If inflation continues to cool down, the possibility of a soft landing is still plausible. Currently, the majority of the market expects an interest hike of 0.25% , increasing it to 5%. The majority of the FOMC members expects the final rate of 2023 to be 5.25%, thus we can expect one more hike. This remains one of the most aggressive hike campaigns in US history and up till now, the effects have been relatively low, however, financial institutions still see a possibility of a recession on the horizon.
In recent weeks, the Layer 2 (L2) solution “Arbitrum” is increasingly gaining traction within the cryptocurrency market. L2 solutions execute a batch of transactions outside of the main network (Ethereum) and verify the summary of these transactions after on the main network. This technique significantly increases the transaction throughput of Ethereum and users in this scaled environment experience low transaction costs, improving the user experience. Currently, Arbitrum is the biggest L2 solution in terms of Total Value Locked, the amount of capital located in Decentralized Finance protocols. The amount of capital has been increasing since July, 2022, and we expect this will continue to grow as Arbitrum, and other L2s, provide features that the main network can’t provide such as cheap and fast transactions.
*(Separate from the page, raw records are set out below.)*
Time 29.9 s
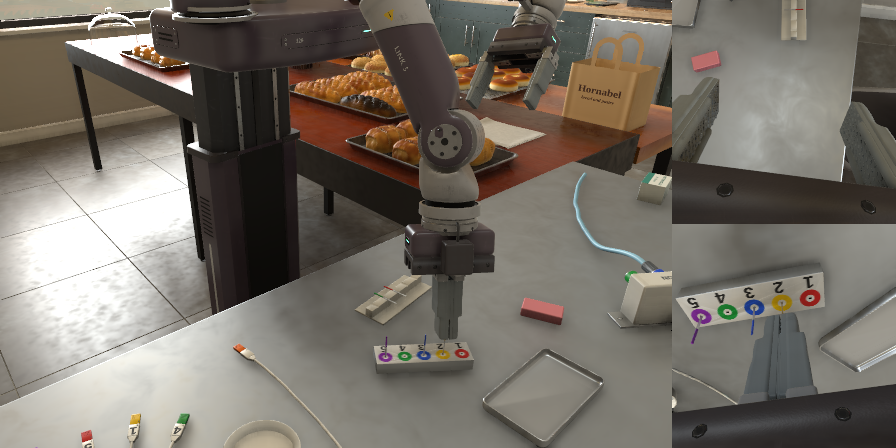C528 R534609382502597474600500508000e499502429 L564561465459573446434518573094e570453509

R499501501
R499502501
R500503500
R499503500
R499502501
As more capital is attracted to Arbitrum, it becomes more attractive for developers and protocols to build on this network. These new projects cause investors and traders to explore this market and create new investment possibilities. During the coming months and years, we believe that L2s will become increasingly important. We aim to highlight these scaled environments through an industry report which will be available soon.
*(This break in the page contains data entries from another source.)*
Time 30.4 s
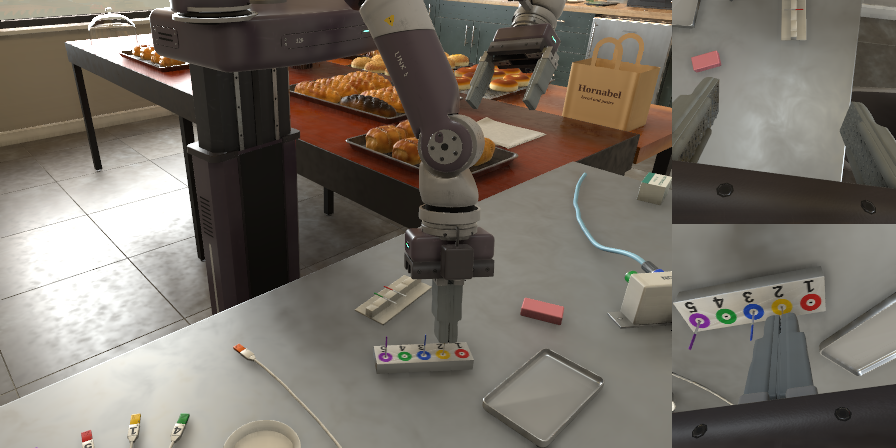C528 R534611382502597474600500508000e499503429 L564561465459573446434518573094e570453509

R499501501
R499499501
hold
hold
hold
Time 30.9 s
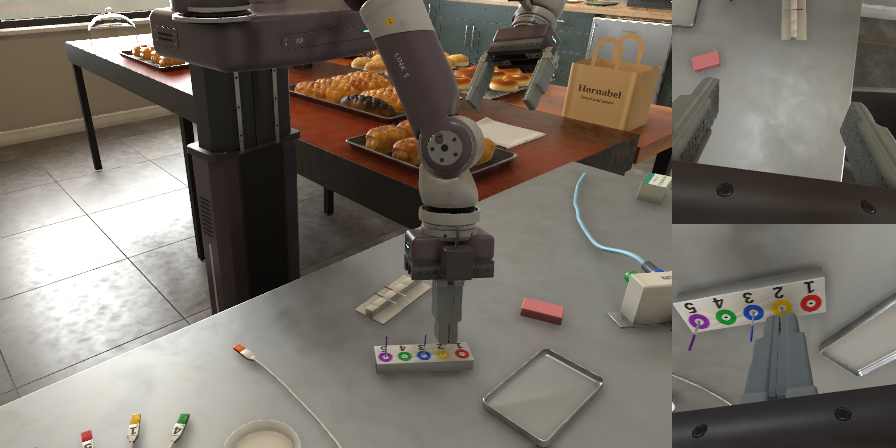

In the month of February, we are glad to introduce our new addition to the Hodl team: Lorenzo Ligas. Lorenzo will aid the Hodl Marketing team with new ideas concerning marketing strategy and communications. Lorenzo has recently finished his Masters in Media & Business and previously completed his Post Grad in Marketing. Now he starts his journey at Hodl as a marketeer and is looking forward to implementing his knowledge and experience in the emerging sector of cryptocurrencies.
Lorenzo: “In the past years, I had the chance to work and volunteer in a variety of communications, PR and social media roles. After years of academia, I decided to fully focus on my career to implement my acquired skills. Starting at Hodl has been enjoyable, challenging and rewarding and I’m looking forward to seeing what we can implement as a marketing team!